Delivery method optimization is essential for successful editing. Microinjection of Cas9 protein pre-complexed with synthetic guide RNAs into one-cell stage embryos typically provides the highest efficiency with minimal toxicity. This ribonucleoprotein (RNP) approach offers immediate editing activity compared to mRNA-based methods, which require translation.

Validation strategies should employ multiple approaches. The T7 endonuclease assay provides a rapid screen for editing efficiency, while direct sequencing confirms the exact nature of induced mutations. For protein-level validation, Western blotting can confirm reduced expression, while functional assays related to ER stress response can demonstrate physiological consequences.

Breeding strategies must account for the mosaic nature of F0 embryos. Founder animals should be outcrossed, and F1 progeny screened for germline transmission of the desired mutations. The long fertility period of Xenopus (ten years or more) facilitates maintenance of valuable lines during this multi-generational process.

Table 7: Predicted Interacting Partners of TMEM214-A in Xenopus laevis

In human cells, TMEM214 has been identified as a critical mediator of ER stress-induced apoptosis through its constitutive association with procaspase 4 . This interaction is essential for recruiting procaspase 4 to the ER and facilitating its activation during stress conditions.
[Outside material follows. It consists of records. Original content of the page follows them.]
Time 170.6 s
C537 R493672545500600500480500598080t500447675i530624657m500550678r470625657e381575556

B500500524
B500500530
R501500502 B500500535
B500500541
While specific interacting partners of TMEM214-A in Xenopus laevis have not been directly identified in the current literature, we can make informed predictions based on the conservation of ER stress response pathways across vertebrates.

The primary candidate interactor would be the Xenopus homolog of human procaspase 4. In amphibians, this would likely be procaspase-3, which serves analogous functions in inflammatory and ER stress responses. The interaction would presumably occur through cytoplasmic domains of TMEM214-A, similar to the human protein.
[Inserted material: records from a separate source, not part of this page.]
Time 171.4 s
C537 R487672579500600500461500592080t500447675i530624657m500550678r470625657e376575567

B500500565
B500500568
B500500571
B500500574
Additional predicted interactors would include components of the ER stress machinery. These might include chaperones like BiP/GRP78, which was examined in studies of TMEM214 overexpression , and possibly ER stress sensors like IRE1α, PERK, and ATF6. While direct interactions with these proteins might not occur, functional interactions within the ER stress response network are likely.

To experimentally identify TMEM214-A interacting partners in Xenopus, several approaches could be employed:

• Co-immunoprecipitation using tagged TMEM214-A followed by mass spectrometry

• Proximity labeling approaches (BioID, APEX) to identify proteins in close proximity to TMEM214-A in the ER membrane

• Yeast two-hybrid screening using cytoplasmic domains of TMEM214-A as bait

• In vitro binding assays with recombinant Xenopus proteins

These approaches would help establish whether the interaction network of TMEM214-A in Xenopus is conserved with humans or has evolved unique components.